Cock Fights on the Floor
If you had to publish a book called "101 Ways to Succeed on the Downtown Dance Scene," you'd probably want Christopher Elam to write it. The 30-year-old Brown graduate's schedule fancies a harried to-do list of an in-demand choreographer. Judging by his resume, Elam must spend half his life in rehearsals and the other half writing grant applications. His performances have been sponsored by the Mellon Foundation, The Joyce and the Lower Manhattan Cultural Council, among others. It makes you wonder just how many gifted young choreographers with less intestinal fortitude for self-promotion have fallen by the wayside in this crazy city.
Elam's innovative technique draws inspiration from a myriad of terpsichorean traditions such as Balinese dance, Cuban salsa and contemporary idioms that result in an angular, distinct style; an imprimatur all his own that some simply qualify as "weird." Though labeled a late starter (he took his first formal classes at age 20), he had already choreographed 15 dances by the time he learned his first proper tendu. One performance by his Misnomer Dance Theater this year showcased dancers slithering about like alien reptilia, followed by an almost Hopperesque two-person composition about the inability to connect, which took place on a bucolic rural window sill.

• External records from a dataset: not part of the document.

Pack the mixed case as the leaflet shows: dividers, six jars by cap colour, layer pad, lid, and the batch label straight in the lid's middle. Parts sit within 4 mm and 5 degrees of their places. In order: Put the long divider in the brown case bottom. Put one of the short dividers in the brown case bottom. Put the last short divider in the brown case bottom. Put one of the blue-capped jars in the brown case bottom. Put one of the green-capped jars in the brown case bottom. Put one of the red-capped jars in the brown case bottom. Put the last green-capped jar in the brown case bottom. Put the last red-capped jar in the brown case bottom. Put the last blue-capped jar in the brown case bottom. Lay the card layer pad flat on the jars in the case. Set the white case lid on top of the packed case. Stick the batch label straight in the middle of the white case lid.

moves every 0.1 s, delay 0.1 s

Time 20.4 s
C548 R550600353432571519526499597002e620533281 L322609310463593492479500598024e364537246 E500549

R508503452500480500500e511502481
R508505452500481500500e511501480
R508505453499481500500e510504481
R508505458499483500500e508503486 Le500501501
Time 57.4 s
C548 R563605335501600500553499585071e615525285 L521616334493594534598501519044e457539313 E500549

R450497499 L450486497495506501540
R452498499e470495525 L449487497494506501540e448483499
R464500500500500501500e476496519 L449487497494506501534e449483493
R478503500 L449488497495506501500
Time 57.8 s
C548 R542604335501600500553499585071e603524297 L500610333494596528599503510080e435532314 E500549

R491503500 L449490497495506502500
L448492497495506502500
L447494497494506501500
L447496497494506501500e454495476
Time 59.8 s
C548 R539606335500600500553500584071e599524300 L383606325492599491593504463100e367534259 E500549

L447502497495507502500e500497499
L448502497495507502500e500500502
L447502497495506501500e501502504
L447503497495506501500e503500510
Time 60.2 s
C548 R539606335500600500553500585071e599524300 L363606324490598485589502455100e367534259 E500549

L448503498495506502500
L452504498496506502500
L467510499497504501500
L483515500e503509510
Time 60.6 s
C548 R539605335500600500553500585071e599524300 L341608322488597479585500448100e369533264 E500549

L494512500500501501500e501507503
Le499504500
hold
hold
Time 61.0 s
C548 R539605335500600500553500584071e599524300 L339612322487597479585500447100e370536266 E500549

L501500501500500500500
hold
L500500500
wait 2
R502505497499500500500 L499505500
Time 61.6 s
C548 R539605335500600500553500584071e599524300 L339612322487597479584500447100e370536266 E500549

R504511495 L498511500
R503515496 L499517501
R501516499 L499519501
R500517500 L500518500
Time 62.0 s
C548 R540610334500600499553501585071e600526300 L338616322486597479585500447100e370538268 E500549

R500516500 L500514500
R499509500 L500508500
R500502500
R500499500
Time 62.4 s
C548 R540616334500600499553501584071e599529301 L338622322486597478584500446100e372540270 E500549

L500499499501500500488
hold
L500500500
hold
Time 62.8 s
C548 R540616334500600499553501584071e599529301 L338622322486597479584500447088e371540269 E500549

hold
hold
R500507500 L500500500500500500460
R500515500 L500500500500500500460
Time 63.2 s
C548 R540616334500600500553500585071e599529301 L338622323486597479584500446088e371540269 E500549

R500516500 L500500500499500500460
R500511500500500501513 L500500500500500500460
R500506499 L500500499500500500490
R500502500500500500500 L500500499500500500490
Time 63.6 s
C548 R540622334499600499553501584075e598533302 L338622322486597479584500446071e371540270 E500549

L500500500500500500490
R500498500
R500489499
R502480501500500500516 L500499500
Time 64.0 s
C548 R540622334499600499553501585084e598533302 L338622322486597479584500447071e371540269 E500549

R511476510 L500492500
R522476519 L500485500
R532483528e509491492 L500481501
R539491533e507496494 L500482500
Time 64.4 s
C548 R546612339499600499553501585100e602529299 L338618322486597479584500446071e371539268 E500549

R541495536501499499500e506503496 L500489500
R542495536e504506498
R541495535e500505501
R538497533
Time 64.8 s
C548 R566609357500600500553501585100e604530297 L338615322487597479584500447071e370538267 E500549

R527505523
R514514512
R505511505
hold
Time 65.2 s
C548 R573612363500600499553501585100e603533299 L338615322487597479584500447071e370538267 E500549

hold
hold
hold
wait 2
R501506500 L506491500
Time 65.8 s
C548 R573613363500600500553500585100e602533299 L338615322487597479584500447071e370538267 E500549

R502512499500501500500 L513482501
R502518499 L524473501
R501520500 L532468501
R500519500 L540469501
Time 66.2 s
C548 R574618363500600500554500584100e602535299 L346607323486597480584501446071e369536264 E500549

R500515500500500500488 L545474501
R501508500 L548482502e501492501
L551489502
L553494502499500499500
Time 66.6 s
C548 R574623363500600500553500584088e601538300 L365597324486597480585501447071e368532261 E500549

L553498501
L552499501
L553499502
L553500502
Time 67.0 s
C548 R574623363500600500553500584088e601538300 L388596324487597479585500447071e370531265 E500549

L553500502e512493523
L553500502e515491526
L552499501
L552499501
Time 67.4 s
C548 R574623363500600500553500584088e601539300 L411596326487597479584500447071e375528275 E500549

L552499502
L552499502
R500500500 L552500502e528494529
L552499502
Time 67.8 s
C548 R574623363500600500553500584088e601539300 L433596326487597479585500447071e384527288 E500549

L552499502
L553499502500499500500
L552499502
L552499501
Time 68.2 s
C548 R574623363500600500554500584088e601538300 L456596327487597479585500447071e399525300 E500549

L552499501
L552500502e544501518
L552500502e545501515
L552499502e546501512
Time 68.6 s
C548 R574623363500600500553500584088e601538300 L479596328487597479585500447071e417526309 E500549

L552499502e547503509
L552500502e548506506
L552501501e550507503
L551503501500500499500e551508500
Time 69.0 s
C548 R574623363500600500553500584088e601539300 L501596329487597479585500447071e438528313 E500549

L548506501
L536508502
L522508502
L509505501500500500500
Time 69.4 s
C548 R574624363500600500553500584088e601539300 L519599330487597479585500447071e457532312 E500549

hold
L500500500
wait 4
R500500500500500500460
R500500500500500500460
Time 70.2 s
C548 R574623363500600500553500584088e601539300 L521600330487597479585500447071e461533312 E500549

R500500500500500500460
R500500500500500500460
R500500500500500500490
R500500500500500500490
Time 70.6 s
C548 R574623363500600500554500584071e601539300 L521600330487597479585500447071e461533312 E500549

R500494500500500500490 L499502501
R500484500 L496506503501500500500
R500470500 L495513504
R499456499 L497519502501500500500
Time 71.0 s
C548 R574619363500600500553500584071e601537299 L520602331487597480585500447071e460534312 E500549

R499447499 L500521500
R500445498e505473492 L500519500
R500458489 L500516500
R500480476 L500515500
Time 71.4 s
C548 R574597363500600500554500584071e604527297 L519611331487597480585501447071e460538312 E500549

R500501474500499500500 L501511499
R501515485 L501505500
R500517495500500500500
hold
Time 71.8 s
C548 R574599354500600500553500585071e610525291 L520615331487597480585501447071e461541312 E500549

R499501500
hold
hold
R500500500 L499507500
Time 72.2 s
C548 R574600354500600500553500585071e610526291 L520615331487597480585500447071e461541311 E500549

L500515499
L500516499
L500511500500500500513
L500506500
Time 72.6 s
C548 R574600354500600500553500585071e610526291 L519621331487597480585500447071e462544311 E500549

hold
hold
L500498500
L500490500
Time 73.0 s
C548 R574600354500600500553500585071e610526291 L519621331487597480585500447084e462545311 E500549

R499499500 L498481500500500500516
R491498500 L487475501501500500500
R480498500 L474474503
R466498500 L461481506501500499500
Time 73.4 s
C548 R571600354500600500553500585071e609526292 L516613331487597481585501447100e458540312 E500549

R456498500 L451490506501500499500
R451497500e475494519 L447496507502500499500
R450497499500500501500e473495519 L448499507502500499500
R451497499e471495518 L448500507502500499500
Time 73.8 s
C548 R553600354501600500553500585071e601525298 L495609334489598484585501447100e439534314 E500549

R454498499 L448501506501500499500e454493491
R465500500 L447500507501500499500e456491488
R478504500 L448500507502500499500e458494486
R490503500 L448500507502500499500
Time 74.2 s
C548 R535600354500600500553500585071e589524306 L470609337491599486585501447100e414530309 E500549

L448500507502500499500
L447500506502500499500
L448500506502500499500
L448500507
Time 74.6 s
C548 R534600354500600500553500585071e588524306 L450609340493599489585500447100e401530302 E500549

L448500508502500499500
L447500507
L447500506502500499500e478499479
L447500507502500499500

Fast-forward to Elam's current show, Throw People, inspired by (of all things!) Indonesian chicken fights, those terrifyingly implausible events in which chickens are thrown into rings and tear each other apart with razor blades. There's a lot of rough and tumble partnering in the pieces, but no razors or cutting, so don't be frightened away. The evening just might unfold as one of your most interesting.